Fuera, Numitor había reunido a la gente y al ejército. En cuanto vio salir a sus nietos de pa­lacio, con las ensangrentadas espadas en alto en señal de triunfo, habló. Expuso a la asam­blea los terribles crímenes de Amulio, narró el nacimiento de Rómulo y Remo y cómo los dioses los habían protegido, y por último explicó la bien merecida muerte del rey. Entre el mur­mullo de la multitud dominaron las claras voces de los gemelos, que audazmente proclama­ban a Numitor rey de Alba con pleno derecho. El pueblo coreó sus gritos.

-¡Numitor es nuestro rey!

-¡Larga vida a Numitor, rey nuestro!

Sus súbditos dieron a Numitor la bienvenida a palacio, y así comenzó su feliz y pacífico rei­nado. Rómulo y Remo sirvieron bajo su abuelo durante varios años, pero querían más poder. A su debido tiempo se les presentó la ocasión, porque Alba estaba superpoblada y una nueva ciudad era imperiosamente necesaria. Decidió­se que Rómulo y Remo levantasen un nuevo asentamiento; y ¿qué mejor sitio que aquél en el cual, niños de pecho, habían escapado de la muerte y crecido hasta hacerse hombres?

Mientras los hermanos estuvieron de acuer­do todo fue bien y sin tropiezos, pero inevita­blemente surgió entre ellos la cuestión de quién de los dos había de reinar sobre la nueva
ciudad. Y, puesto que eran gemelos, no había entre ellos uno que fuese mayor que el otro. Ambos querían ser reyes y dar a la ciudad su propio nombre.

Por fin, y al cabo de muchas discusiones, convinieron en dejar la decisión a los dioses. En aquellos días creían las gentes que las divi­nidades mostraban su voluntad mediante sig­nos o señales naturales. Después de presentar juntos la cuestión a los dioses en un templo de Alba, los hermanos tomaron posiciones: Ró­mulo en el montecillo llamado Palatino y Remo en el denominado Aventino. Y aguar­daron.

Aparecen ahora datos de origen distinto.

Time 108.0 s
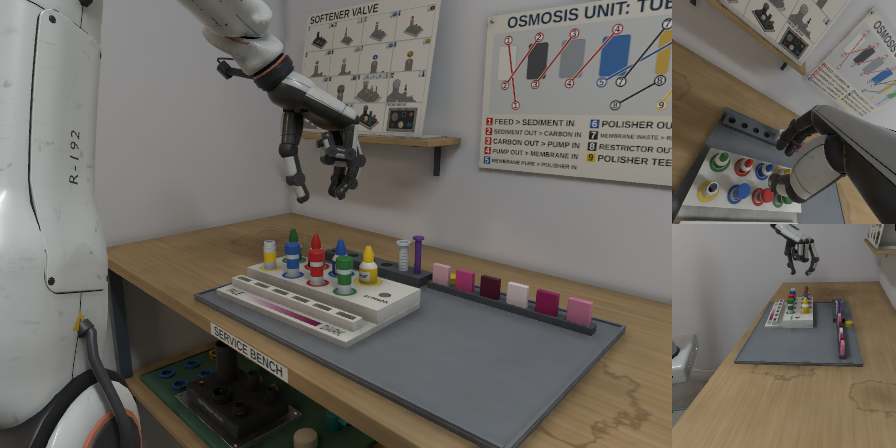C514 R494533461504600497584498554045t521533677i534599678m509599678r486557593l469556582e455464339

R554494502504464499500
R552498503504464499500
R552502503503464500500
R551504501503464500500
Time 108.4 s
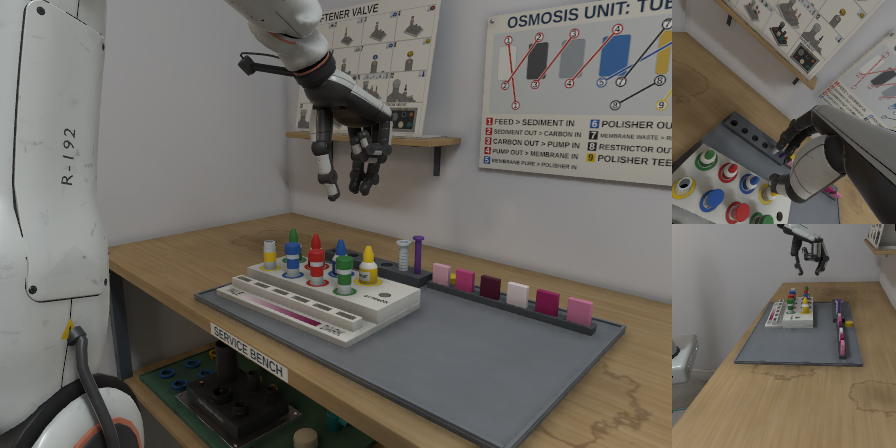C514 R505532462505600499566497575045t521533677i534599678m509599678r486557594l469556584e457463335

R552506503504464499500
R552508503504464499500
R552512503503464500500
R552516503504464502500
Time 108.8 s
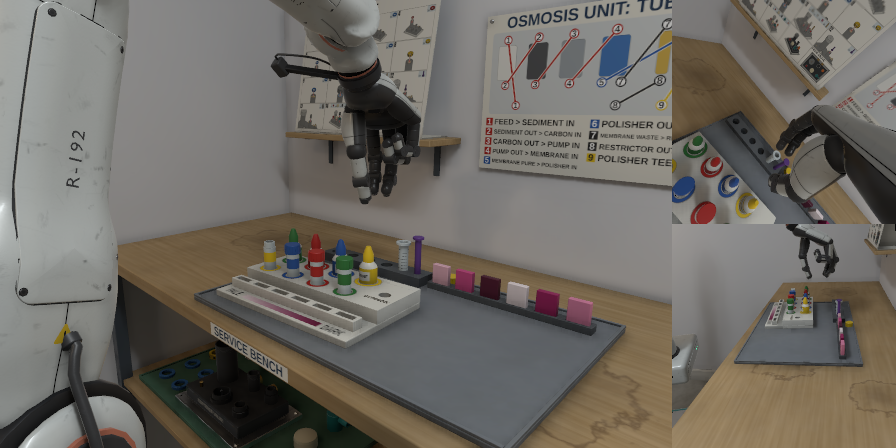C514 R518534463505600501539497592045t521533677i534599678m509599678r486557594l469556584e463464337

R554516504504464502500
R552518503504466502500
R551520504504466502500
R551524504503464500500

Remo fue el primero en ver algo que podía entenderse como señal: seis buitres volaron jun­tos cruzando el cielo. Que tantos de estos pája­ros por lo general solitarios volasen de consu­no era un espectáculo insólito, y por otra par­te se consideraba al buitre un ave especialmen­te consagrada a los dioses. Se interpretó el acontecimiento en el sentido de que Remo ha­bía de ser rey por elección divina, y la cuestión parecía concluida, cuando Rómulo volvió y dijo que había visto no menos de doce buitres sobrevolando juntos el monte Palatino.

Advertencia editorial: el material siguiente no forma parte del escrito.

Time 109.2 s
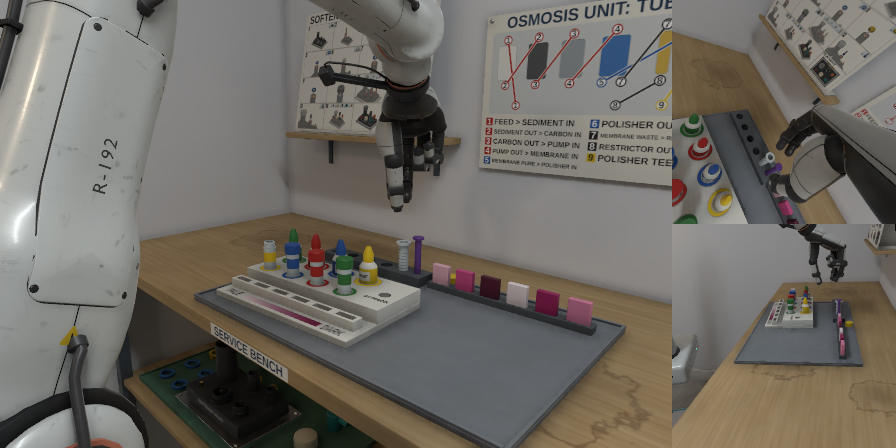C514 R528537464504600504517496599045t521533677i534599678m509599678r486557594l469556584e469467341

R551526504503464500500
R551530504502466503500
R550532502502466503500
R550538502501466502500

Pero entonces el pueblo comenzó a dividirse en partidos, porque quienes apoyaban a Remo lo proclamaban rey por haber sido él el prime­ro en ver una señal, y los partidarios de Rómu­lo optaban por éste en razón de que había visto más buitres que su hermano. Acicateados por los celos y la ambición, muy pronto los geme­los empezaron a discutir y a luchar entre sí. Rómulo, seguro de ser él el próximo rey, inició la construcción de una muralla alrededor de su propio establecimiento en el monte Palatino. Remo, con la intención de mofarse de los es­fuerzos de su hermano, saltó por encima del muro, para probar cuán fácilmente podía sal­var aquel obstáculo.

La burla sacó de quicio a Rómulo, hasta el punto de que, terriblemente encolerizado, mató a su hermano. Irguiéndose triunfante sobre el cadáver de Remo, lanzó con voz potente unia advertencia a quienquiera que osare desafiarlo:

-Este mismo destino aguarda a quien se atreva a saltar sobre mi muralla.

Toda la gente que había salido de Alba con los gemelos proclamó entonces rey a Rómulo, y la nueva ciudad construida en el monte Pala­tino fue llamada Roma en honor de su ilustre fundador.